ALGIERS: Thirty hostages and at least 11 Islamist militants were killed Thursday when Algerian forces stormed a desert gas plant in a bid to free many dozens of Western and local captives, an Algerian security source said.
Details remained scant – including for Western governments, some of which did little to disguise irritation at being kept in the dark by Algeria before the raid and its bloody outcome.
Two Japanese, two Britons and a French national were among at least seven foreigners killed, the source told Reuters. Eight of the dead hostages were Algerian. The nationalities of the rest, as well as of perhaps dozens more who escaped, were unclear.
Americans, Norwegians, Romanians and an Austrian have also been mentioned by their governments as having been captured.
Underlining the view of African and Western leaders that they face a multinational, Al-Qaeda-linked insurgency across the Sahara – a conflict that prompted France to send troops to neighboring Mali last week – the official source said only two of the 11 dead militants were Algerian, including their leader.
After an operation that appeared to go on for some eight hours, after Algeria refused the kidnappers’ demand to leave the country with their hostages, the bodies of three Egyptians, two Tunisians, two Libyans, a Malian and a Frenchman were found.
So too was that of Taher Ben Cheneb, an Algerian whom the security official described as a prominent jihadist commander in the Sahara.
The gunmen who seized the important gas facility deep in the desert before dawn Wednesday had been demanding that France halt its week-old offensive against Islamist rebels in Mali.
French President Francois Hollande said the hostage drama, which has raised fears of further militant attacks, showed that he was right to send more than 1,000 French troops to Mali to back up a West African force.
An Algerian state spokesman, who confirmed only that an unspecified number of hostages had died, said the tough response to a “diehard” attitude by the militants showed that, as during its bloody civil war against Islamists in the 1990s, Algiers would not negotiate or stand for “blackmail” from “terrorists.”
The apparent ease with which the fighters swooped in from the dunes to take control of an important energy facility has raised questions, however, over the reliability of what was thought to be strong security.
Foreign companies said they were pulling non-essential staff out of the country, which has only in recent years begun to seem stable after a decade of bloodletting.
Algiers, whose leaders have long had frosty relations with the former colonial power France and other Western nations, may also have some explaining to do over its tactics in putting an end to a hostage crisis whose scale was comparable to few in recent decades bar those involving Chechen militants in Russia. Communication Minister Mohamed Said sounded unapologetic, however. “When the terrorist group insisted on leaving the facility, taking the foreign hostages with them to neighboring states, the order was issued to special units to attack the position where the terrorists were entrenched,” he told state news agency APS, which said some 600 local workers were freed.
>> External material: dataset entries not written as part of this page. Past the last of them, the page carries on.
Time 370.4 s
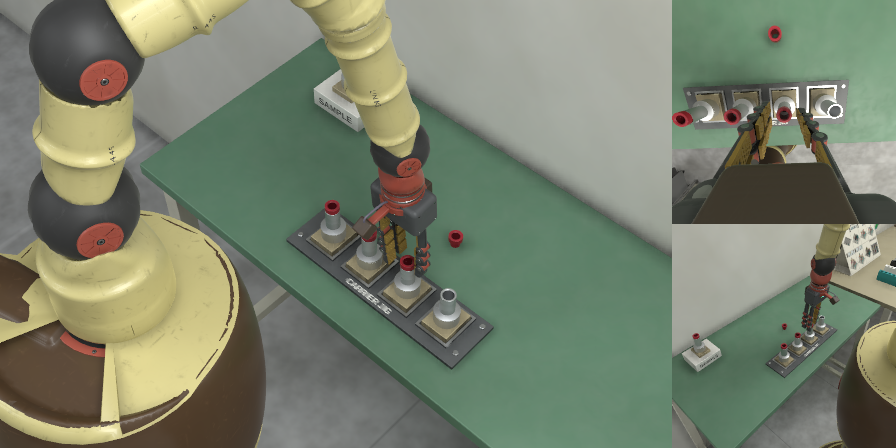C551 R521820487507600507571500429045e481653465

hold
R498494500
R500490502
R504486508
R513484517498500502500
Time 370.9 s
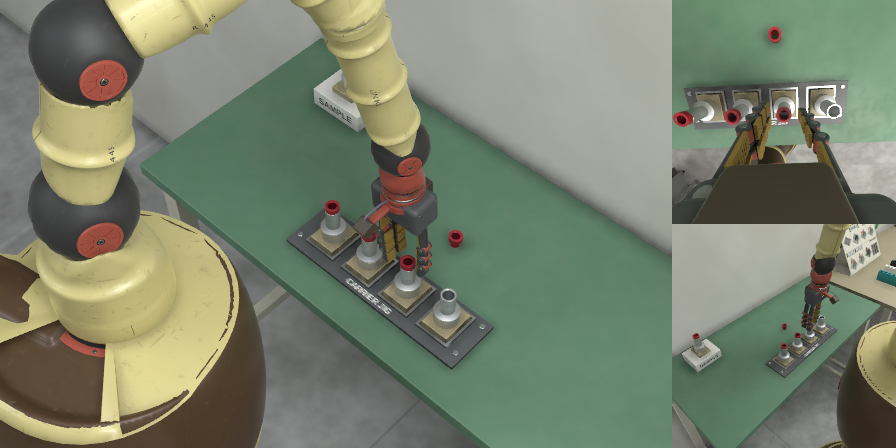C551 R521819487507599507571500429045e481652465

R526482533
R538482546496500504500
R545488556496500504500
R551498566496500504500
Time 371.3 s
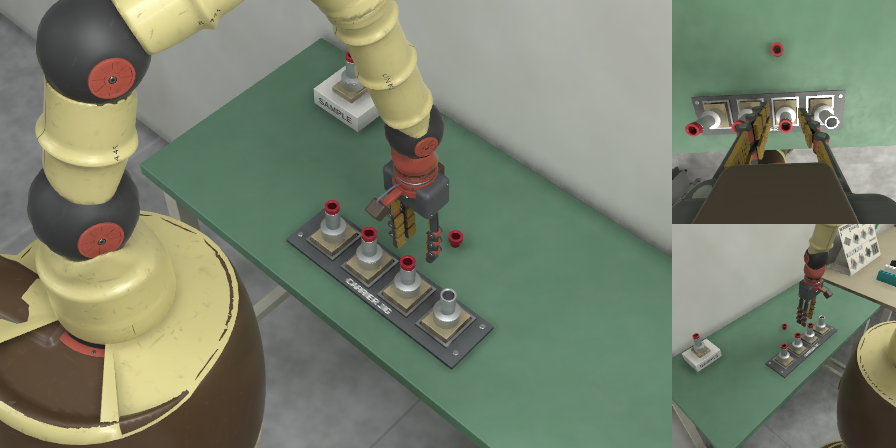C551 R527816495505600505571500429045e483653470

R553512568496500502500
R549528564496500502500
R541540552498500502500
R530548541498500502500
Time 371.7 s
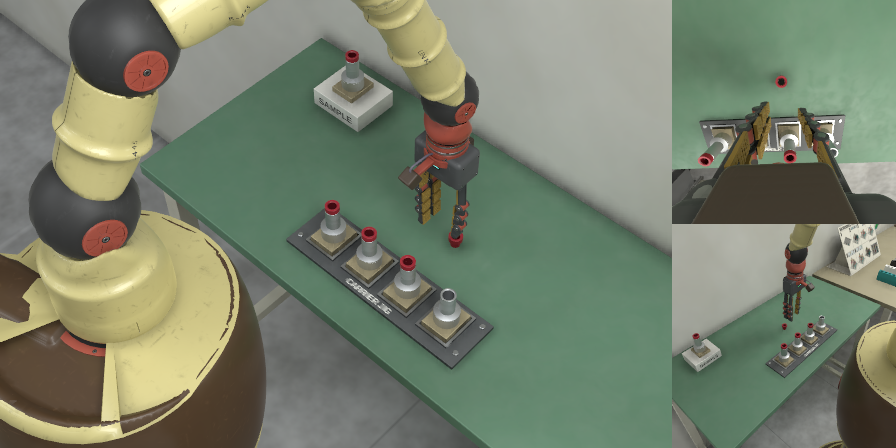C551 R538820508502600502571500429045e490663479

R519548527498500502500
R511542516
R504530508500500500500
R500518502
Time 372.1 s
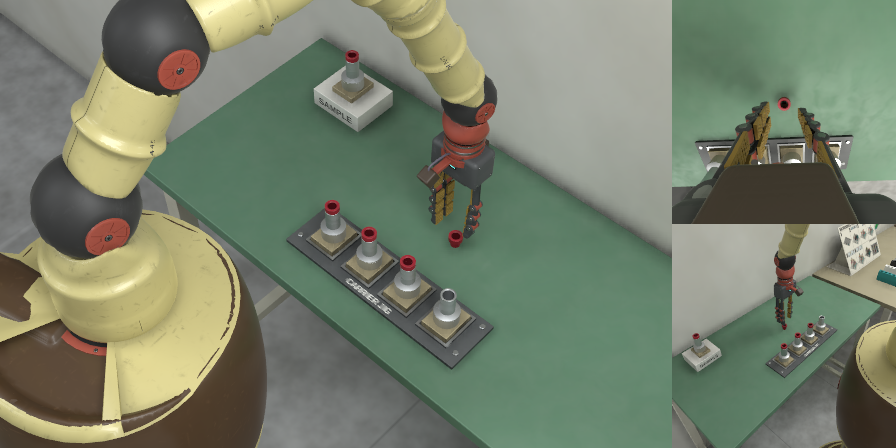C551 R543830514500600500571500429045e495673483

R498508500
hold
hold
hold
A local source told Reuters six foreign hostages had been killed along with eight of their captors when troops fired on a vehicle being used by the gunmen at the Tigantourine plant.
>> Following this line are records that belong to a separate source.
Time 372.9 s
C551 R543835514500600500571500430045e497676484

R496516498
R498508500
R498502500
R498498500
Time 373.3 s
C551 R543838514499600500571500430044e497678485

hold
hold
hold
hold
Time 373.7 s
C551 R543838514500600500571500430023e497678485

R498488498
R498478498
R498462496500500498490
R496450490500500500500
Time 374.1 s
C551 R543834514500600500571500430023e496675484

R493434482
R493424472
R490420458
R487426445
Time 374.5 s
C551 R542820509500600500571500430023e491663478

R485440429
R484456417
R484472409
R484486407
The standoff began when gunmen calling themselves the Battalion of Blood stormed the facility Wednesday morning. They said they were holding 41 foreigners.
In a rare eyewitness account of Wednesday’s raid, a local man who had escaped from the facility told Reuters the militants appeared to have inside knowledge of the layout of the complex and used the language of radical Islam.
“The terrorists told us at the very start that they would not hurt Muslims but were only interested in the Christians and infidels,” Abdelkader, 53, said by phone from his home in the nearby town of In Amenas. “‘We will kill them,’ they said.”
British Prime Minister David Cameron said people should prepare for bad news about the hostages. He earlier called his Algerian counterpart to express his concern at what he called a “very grave and serious” situation, his spokesman said.
The incident dramatically raises the stakes in the French military campaign in neighboring Mali, where hundreds of French paratroopers and marines are launching a ground offensive against Islamist rebels after airstrikes began last week.
“What is happening in Algeria justifies all the more the decision I made in the name of France to intervene in Mali in line with the U.N. charter,” Hollande said, adding that things seemed to have taken a “dramatic” turn. He said earlier that an unspecified number of French nationals were among the hostages. A French national was also among the hostage takers, a local source told Reuters. A large number of people from the former French colony live in France.
Britain said one of its citizens was killed in the initial storming Wednesday and “a number” of others were held.
The militants had said seven Americans were among their hostages. The White House said it believed Americans were among those held but U.S. officials could not confirm the number.